Raków is a residential area, featuring apartment buildings and, to a lesser extent, single-family detached houses. The neighbourhood of Okęcie II, consisting of three buildings at 7, 9, and 11 Flisa Street, is the oldest housing estate in the neighbourhood, dating to 1953. To a lesser extent, the area also includes warehouses and factories. Raków also features the Centrum Łopuszańska 22 shopping mall was opened at 22 Łopuszańska Street. Moreover, the neighbourhood houses the town hall of the Włochy district, located at 257 Krakowska Avenue. Additionally, three railway stations are located at the neighbourhood boundaries. They are: Warszawa Aleje Jerozolimskie next to Jerusalem Avenue, Warszawa Raków on Łopuszańska Street, and Warszawa Rakowiec next to Grójecka Street. Raków also includes the Faience Clay Pits, a collection of three small ponds, located near the intersection of Fajansowa and Rakowska Streets.

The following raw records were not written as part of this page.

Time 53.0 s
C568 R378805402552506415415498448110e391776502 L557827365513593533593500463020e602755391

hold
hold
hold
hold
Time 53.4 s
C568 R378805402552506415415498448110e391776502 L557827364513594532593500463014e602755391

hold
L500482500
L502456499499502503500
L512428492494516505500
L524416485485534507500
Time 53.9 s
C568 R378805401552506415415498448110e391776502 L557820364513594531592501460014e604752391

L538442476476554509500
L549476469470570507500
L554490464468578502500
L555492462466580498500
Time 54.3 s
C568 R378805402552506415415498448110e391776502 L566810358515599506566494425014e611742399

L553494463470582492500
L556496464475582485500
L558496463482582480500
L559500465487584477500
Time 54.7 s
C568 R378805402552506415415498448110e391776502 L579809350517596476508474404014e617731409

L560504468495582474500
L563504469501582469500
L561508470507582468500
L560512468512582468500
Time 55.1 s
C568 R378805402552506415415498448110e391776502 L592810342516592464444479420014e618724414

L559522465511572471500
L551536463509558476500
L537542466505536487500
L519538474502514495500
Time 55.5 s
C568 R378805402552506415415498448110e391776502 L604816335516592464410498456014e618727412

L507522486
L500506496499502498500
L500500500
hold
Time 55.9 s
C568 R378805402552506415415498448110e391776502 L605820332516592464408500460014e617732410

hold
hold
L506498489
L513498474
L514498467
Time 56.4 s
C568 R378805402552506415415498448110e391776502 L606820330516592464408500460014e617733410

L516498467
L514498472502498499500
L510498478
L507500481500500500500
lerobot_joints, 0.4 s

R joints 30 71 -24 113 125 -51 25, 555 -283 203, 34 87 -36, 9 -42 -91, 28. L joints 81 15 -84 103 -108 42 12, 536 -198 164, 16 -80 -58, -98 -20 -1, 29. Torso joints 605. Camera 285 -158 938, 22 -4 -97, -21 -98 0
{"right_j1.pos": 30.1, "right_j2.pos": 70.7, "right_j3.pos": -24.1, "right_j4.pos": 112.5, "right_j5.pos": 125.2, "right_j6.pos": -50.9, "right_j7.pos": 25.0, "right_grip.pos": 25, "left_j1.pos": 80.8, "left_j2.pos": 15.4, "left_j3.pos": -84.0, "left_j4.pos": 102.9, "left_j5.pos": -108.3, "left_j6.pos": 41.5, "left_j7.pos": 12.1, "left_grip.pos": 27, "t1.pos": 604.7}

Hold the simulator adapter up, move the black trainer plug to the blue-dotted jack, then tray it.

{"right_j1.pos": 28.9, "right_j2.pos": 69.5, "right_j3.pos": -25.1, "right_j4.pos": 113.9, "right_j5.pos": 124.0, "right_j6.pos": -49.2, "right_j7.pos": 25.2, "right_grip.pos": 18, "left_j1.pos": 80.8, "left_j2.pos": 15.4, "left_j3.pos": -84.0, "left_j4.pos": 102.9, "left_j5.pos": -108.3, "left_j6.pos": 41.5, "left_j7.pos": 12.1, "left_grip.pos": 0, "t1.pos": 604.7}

== Location and boundaries ==
Raków is a City Information System area in Warsaw, located in the central north portion of the Włochy district. Its boundaries are approximately determined to the north by the tracks of the railway line no. 8; to the east, by Krakowska Avenue, Łopuszańska Street, and Filsa Street; to the south, by Krakowiaków Street; and to the west, by Kąciego Wąsa Street Łopuszańska Street, tracks of the railway line no. 47, Pryzmaty Street, Popularna Street and around the building at 71 Popularna Street, Wiktoryn Street, and Jerusalem Avenue. The neighbourhood is subdivided into two parts, Raków in the north, and Szczęśliwice in the south, separated by Bakalarska Street, and in a straight line leading to Zagadki Street. The neighbourhood borders Szczęśliwice to the north, Rakowiec to the northeast, Okęcie to the southeast, and Salomea, and Stare Włochy to the west. Its nother boundary forms a border between Włochy and Ochota districts.

Raków is also a name for a small area, forming a subdivision within the nearby City Information System area of Okęcie. Its boundaries are determined by Krakowska Avenue, Komitetu Obrony Robotników Street, Szybka Street, Warsaw Chopin Airport, and the Institute of Aviation. It features warehouses and commercial service buildings.